Мама выключила телевизор.
- Ты должна правильно оценивать происходящее, Джулия. Все катится в тартарары, - подытожила она.
Начались напряженные дни. Родители общались все меньше и меньше. После долгих часов шпионажа с телескопом я снова подловила отца с Сильвией. На этот раз это случилось утром: он якобы поехал на работу, а мама задремала на диване. Он припарковал машину и зашел со стороны улицы пешком. Перед тем как скрыться за калиткой Сильвии, папа трижды обернулся на наш дом. Я мало знала о том, как развиваются подобные истории, и все больше боялась, что он уйдет от нас насовсем.
А потом однажды отец солгал. Он врал не первый и не последний раз. Просто эта выдумка оказалась лучшей. Совершенной в своей лаконичности. Изящной сказкой о дальних странах. Всего одна фраза, в которой не было ни слова правды.
Это случилось в субботу. Солнце тогда встало утром и светило весь день. В эвкалиптах шелестел соленый ветер, в соседском бассейне плескались близняшки. Мама чувствовала себя лучше обычного и листала журнал на заднем дворе. Рядом стоял покрытый испариной стакан с холодным чаем. По небу скользила флотилия красных воздушных шаров, пассажиры которых, пролетая над нашей крышей, весело махали нам из корзин. Температура воздуха поднялась до двадцати четырех градусов. Здесь, внизу, с трудом верилось в то, что где-то на высоте в пятнадцать тысяч километров шестеро космонавтов сидят на станции, как в ловушке, и продовольственные запасы у них заканчиваются. Правда, мы тоже сидели на земле, как в ловушке, и в это нам тоже верилось с трудом.
Когда зазвонил телефон, я была на кухне, а папа - наверху. Услышав звонок, мама повернула голову, но подходить не стала. Так получилось, что я взяла трубку на кухне на мгновение позже папы, который уже начал разговор на втором этаже.
- Джоэл? Это Бен Харви из госпиталя Святого Антония, - сказал голос из телефона.
Я прикрыла микрофон трубки ладонью и стала слушать.
- Ну что? - ответил папа.
Я затаила дыхание и замерла, стоя босиком на кафельном полу.
- Вряд ли ты будешь рад тому, что я скажу, - продолжил мужской голос.
Повисла пауза. Я беззвучно набрала в легкие воздуха.
- Этот человек умер сразу после того, как его привезли, - наконец ожила трубка.
В телефоне послышался глубокий папин вздох.
- Трещина черепа, раздробленные позвонки, субдуральная гематома. Очевидно, бродяга. И родственников нет.
Не понимаю, как мы с мамой могли верить, что сбитый нами человек не погибнет. Мы же обе видели его, бездыханного, на асфальте.

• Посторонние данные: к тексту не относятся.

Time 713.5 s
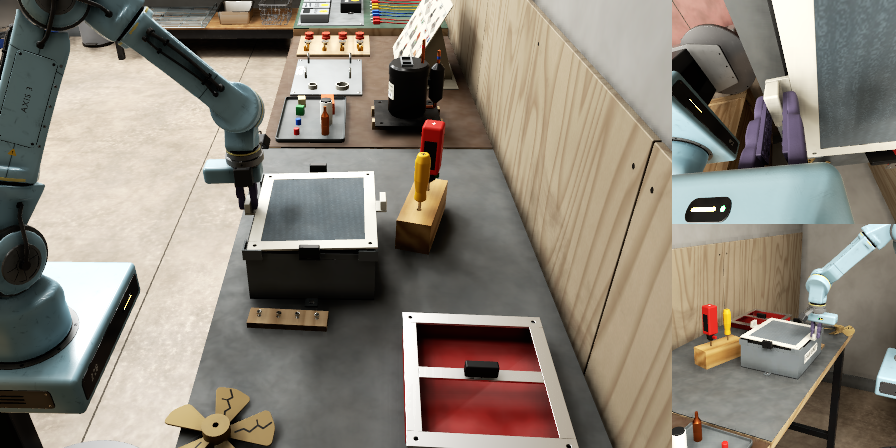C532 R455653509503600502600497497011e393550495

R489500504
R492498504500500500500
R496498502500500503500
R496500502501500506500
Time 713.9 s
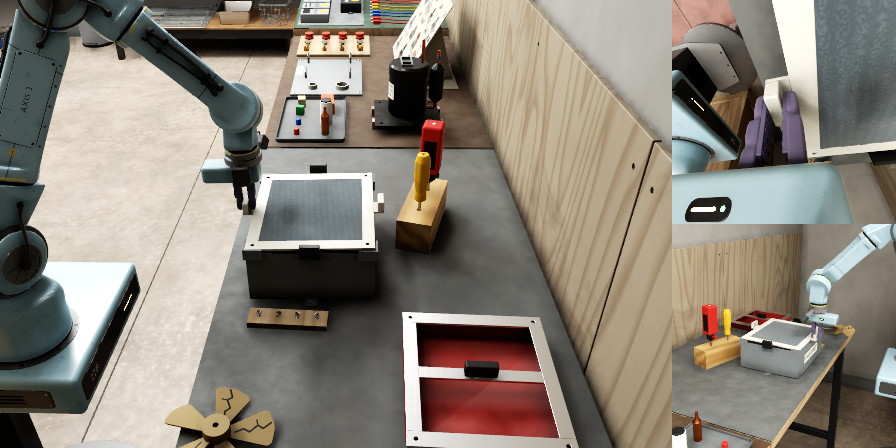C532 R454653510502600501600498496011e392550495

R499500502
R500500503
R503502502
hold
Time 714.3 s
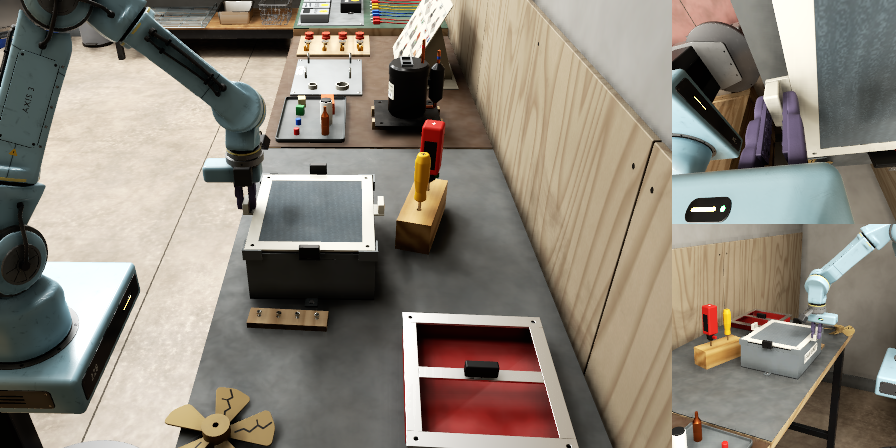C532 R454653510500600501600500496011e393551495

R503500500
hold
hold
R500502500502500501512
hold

Сама его поза свидетельствовала о смерти - живые так не лежат. Но, несмотря ни на что, мы продолжали надеяться.
Дальше я слушала не стала - просто оперлась на кухонный стол и постаралась преодолеть дурноту. Когда разговор наконец закончился, я как можно тише положила трубку. Папа стал спускаться по лестнице.

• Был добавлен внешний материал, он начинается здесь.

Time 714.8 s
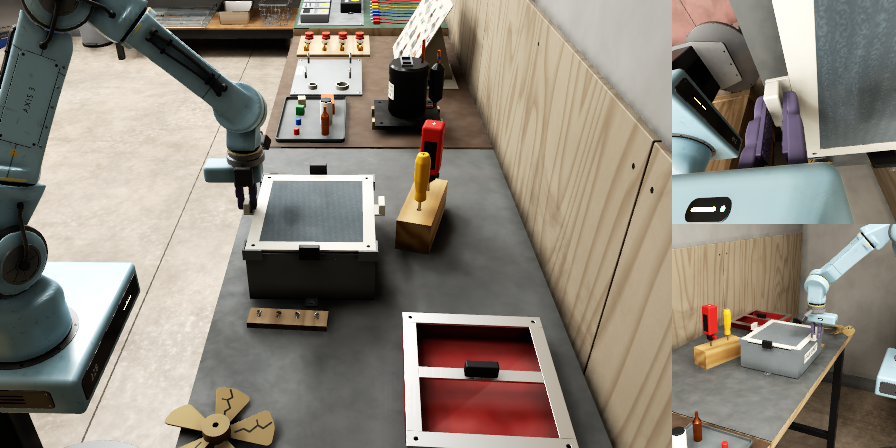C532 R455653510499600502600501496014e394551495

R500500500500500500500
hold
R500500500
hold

Мама во дворе перевернула страницу журнала и сделала глоток холодного чая. Я поняла, что у меня нет сил присутствовать при том, как папа объявит ей новость.
Я пошла к Гэбби, но дома никого не оказалось. Поэтому я села на их крыльцо и стала наблюдать за пухлыми белыми облаками, скользящими на восток. Примерно в это время обычно проходили уроки музыки у Сета. Я подумала, что, может быть, он сейчас у Сильвии, и начала прислушиваться, но пианино молчало.
В конце улицы огромный грузовик забаррикадировал подъездную дорожку Капланов. Около входной двери стоял матрас, рядом в переноске завывал кот.
Через три дня после того, как перерезали провода, на доме Капланов появилась табличка "Продается". Сейчас двое младших Капланов играли с коробками во дворе, а грузчики вместе с их отцом заталкивали в утробу грузовика длинный коричневый диван. Ветер доносил до меня обрывки разговоров - мужчины о чем-то спорили.
Капланы переезжали в еврейское поселение, где все соблюдали Шаббат от восхода до заката каждый седьмой день. Их дни окончательно перестали совпадать с нашими. Одной бессонной белой ночью я подсчитала: сторонники реального времени отставали от нас уже на несколько недель, и эти недели должны были перерасти в годы.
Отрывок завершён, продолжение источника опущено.